Il est dit dans la Michna que l'on fait peser sur eux à la fois les rigueurs des Cohanim et les rigueurs des Israélites. La Guemara demande : à propos de quelle loi cela est-il dit, au-delà des cas cités expressément dans la Michna ? Rav Papa dit : c'est dit à propos de leur offrande de farine (min'ha) — on en prélève la poignée comme pour la min'ha d'un Israélite, et non comme celle d'un Cohen [qui, elle, est entièrement brûlée] ; mais l'offrande n'est pas consommée, comme la min'ha des Cohanim [qui n'est pas mangée]. Comment cela ? Comment procède-t-on pour respecter les deux rigueurs ? La poignée est offerte et brûlée à part, et le reste de l'offrande est offert à part.
נוֹתְנִין עֲלֵיהֶם חוּמְרֵי וְכוּ׳. לְמַאי הִלְכְתָא? אָמַר רַב פָּפָּא: לְמִנְחָתָם נִקְמֶצֶת כְּמִנְחַת יִשְׂרָאֵל וְאֵינָהּ נֶאֱכֶלֶת כְּמִנְחַת כֹּהֲנִים. הָא כֵּיצַד? הַקּוֹמֶץ קָרֵב בְּעַצְמוֹ, וְהַשִּׁירַיִם קְרֵיבִין בְּעַצְמָן.
La Guemara objecte : comment peut-on procéder ainsi ? Il existe un principe qui devrait s'appliquer ici : tout ce dont une partie est consumée par le feu de l'autel tombe sous l'interdit de « vous n'en ferez pas monter [en offrande consumée] » (Vayikra 2, 11). Ce principe enseigne que si une partie d'une chose — par exemple le sang d'une offrande animale ou la poignée d'une min'ha — est brûlée sur l'autel, alors brûler l'une de ses autres parties, qui ne sont pas destinées à la combustion, est interdit. Comment, dès lors, le reste de la min'ha pourrait-il être offert [sur l'autel] ?
אִיקְּרִי כָּאן: כֹּל שֶׁמִּמֶּנּוּ לָאִישִּׁים, הֲרֵי הוּא בְּ״בַל תַּקְטִירוּ״.
Rabbi Yehouda, fils de Rabbi Chimon ben Pazi, dit : le reste n'est monté sur l'autel qu'à titre de bois — c'est-à-dire comme combustible pour l'autel, et non comme offrande ; de cette manière, c'est permis.

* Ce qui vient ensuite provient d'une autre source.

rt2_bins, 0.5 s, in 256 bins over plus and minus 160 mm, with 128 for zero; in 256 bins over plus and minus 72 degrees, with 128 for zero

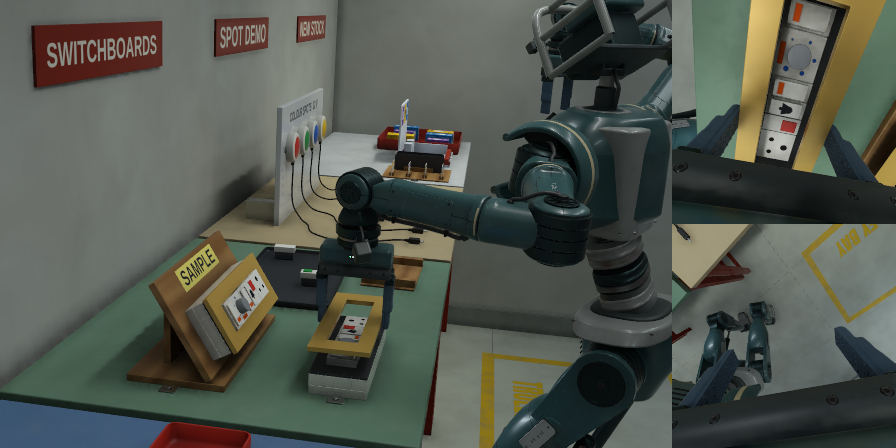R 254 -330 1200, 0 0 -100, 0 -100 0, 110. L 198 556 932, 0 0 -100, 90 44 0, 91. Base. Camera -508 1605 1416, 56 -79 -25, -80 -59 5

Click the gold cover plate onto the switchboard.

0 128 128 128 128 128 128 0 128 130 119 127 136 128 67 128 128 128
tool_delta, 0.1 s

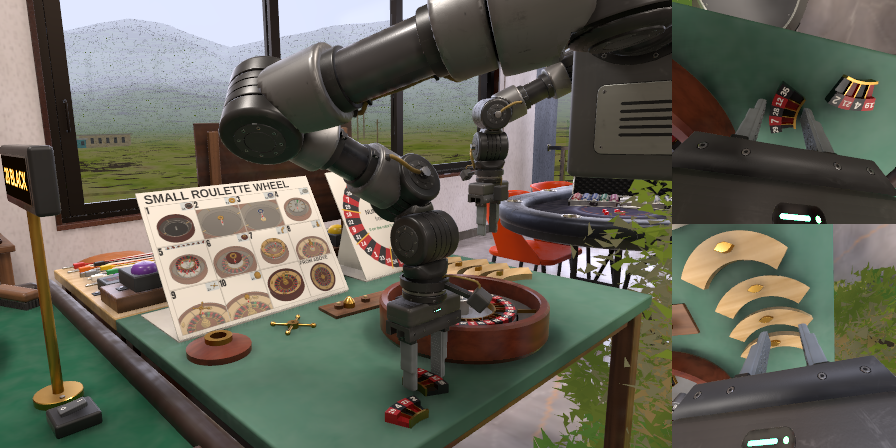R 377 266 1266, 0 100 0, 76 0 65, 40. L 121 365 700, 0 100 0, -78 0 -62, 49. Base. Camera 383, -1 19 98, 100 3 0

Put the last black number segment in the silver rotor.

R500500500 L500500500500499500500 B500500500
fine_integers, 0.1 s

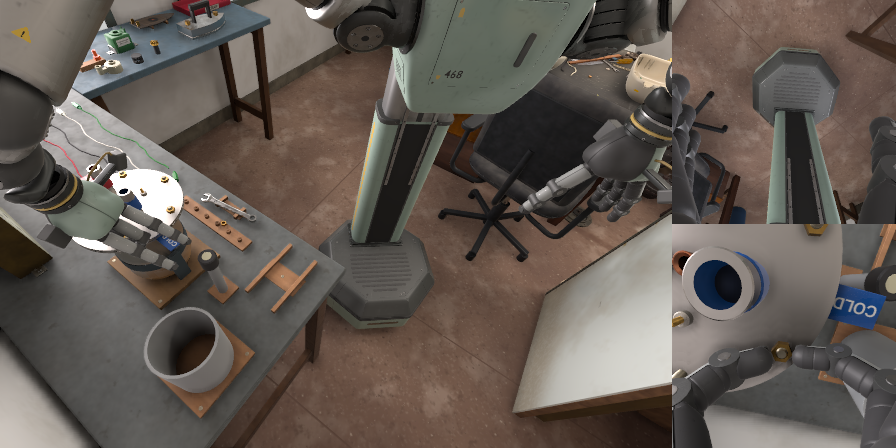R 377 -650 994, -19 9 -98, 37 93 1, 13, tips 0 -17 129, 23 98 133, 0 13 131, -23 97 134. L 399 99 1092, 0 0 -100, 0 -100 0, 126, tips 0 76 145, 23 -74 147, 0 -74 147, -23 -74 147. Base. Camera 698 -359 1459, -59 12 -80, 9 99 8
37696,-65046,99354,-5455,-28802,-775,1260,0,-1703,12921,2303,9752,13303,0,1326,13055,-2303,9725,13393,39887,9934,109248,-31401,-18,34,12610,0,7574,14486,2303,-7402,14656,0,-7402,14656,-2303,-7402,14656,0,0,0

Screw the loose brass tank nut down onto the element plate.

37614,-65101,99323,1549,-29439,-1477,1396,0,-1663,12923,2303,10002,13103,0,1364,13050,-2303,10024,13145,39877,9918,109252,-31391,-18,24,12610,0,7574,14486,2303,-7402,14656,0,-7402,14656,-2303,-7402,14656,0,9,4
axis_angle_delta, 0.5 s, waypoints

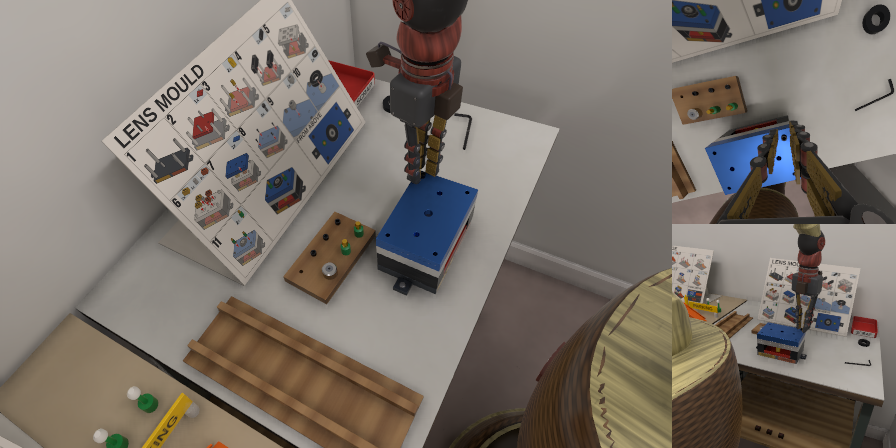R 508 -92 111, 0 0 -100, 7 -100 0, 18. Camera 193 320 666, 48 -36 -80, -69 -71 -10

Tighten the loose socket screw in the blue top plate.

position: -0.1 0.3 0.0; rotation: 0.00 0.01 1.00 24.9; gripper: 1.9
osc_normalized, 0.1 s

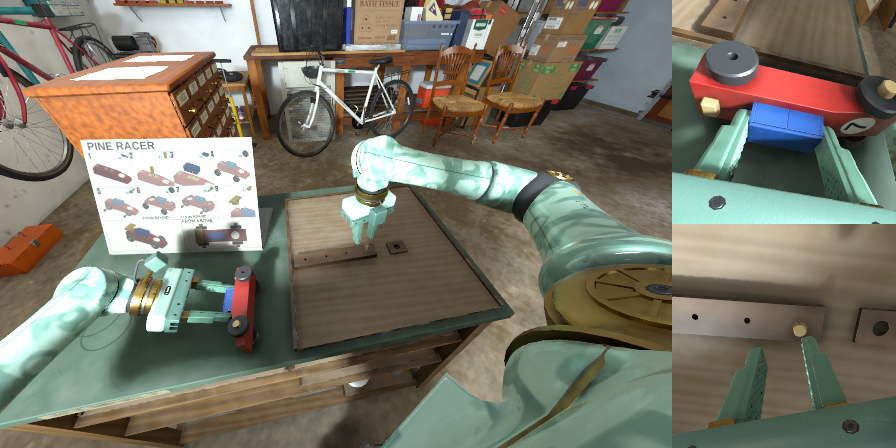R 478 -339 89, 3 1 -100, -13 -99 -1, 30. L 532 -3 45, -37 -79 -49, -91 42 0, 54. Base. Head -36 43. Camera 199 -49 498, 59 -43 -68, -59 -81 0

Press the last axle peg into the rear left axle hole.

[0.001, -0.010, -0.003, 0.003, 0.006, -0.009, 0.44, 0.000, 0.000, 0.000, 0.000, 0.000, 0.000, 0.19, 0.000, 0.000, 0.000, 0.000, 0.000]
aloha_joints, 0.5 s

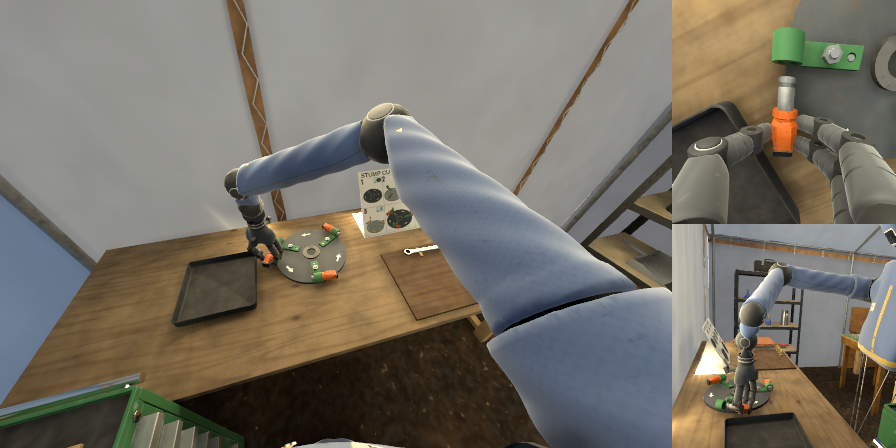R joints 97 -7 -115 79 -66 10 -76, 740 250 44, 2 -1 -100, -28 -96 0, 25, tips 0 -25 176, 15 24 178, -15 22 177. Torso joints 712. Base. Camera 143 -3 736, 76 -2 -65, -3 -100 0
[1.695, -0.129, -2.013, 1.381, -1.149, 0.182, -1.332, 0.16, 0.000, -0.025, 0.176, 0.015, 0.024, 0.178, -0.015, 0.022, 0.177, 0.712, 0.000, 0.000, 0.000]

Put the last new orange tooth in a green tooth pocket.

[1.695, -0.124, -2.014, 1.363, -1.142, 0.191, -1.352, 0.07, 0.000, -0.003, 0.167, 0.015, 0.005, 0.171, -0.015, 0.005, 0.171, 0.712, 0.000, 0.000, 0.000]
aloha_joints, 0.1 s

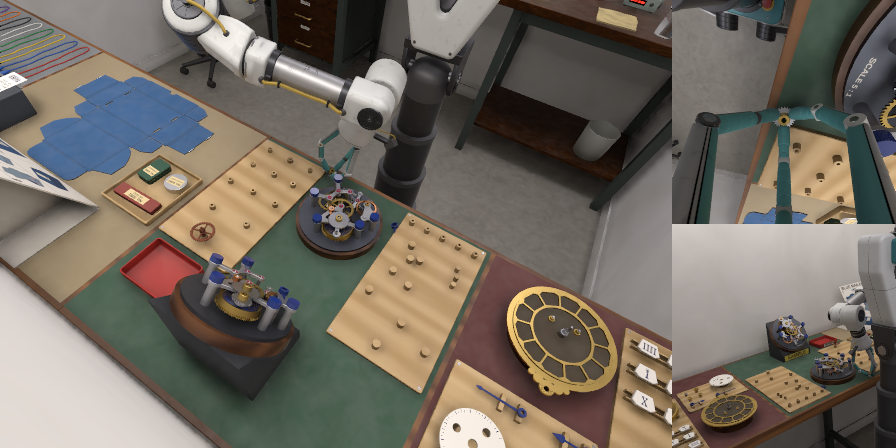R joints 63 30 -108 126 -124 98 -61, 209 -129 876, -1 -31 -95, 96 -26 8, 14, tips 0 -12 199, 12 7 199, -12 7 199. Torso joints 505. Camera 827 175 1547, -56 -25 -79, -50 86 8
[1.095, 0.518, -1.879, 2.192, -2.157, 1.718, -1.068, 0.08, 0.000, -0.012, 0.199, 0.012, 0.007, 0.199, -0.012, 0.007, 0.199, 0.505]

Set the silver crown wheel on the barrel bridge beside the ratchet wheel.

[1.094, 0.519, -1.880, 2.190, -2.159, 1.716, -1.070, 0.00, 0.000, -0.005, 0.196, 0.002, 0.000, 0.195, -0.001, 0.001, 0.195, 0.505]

Cette réponse suit l'avis de Rabbi Elazar, comme il est enseigné dans une baraïta : Rabbi Elazar dit, à propos du verset « mais ils ne monteront pas sur l'autel en agréable odeur » (Vayikra 2, 12) — ce verset indique que tu ne peux pas faire monter du levain et du miel en tant qu'« agréable odeur », c'est-à-dire en offrande ; mais tu peux faire monter du levain, du miel [et d'autres matières] à titre de bois.
אָמַר רַבִּי יְהוּדָה בְּרֵיהּ דְּרַבִּי שִׁמְעוֹן בֶּן פַּזִּי: דְּמַסֵּיק לְהוּ לְשׁוּם עֵצִים, כְּרַבִּי אֶלְעָזָר. דְּתַנְיָא, רַבִּי אֶלְעָזָר אוֹמֵר: ״לְרֵיחַ נִיחוֹחַ״ אִי אַתָּה מַעֲלֶה, אֲבָל אַתָּה מַעֲלֶה לְשׁוּם עֵצִים.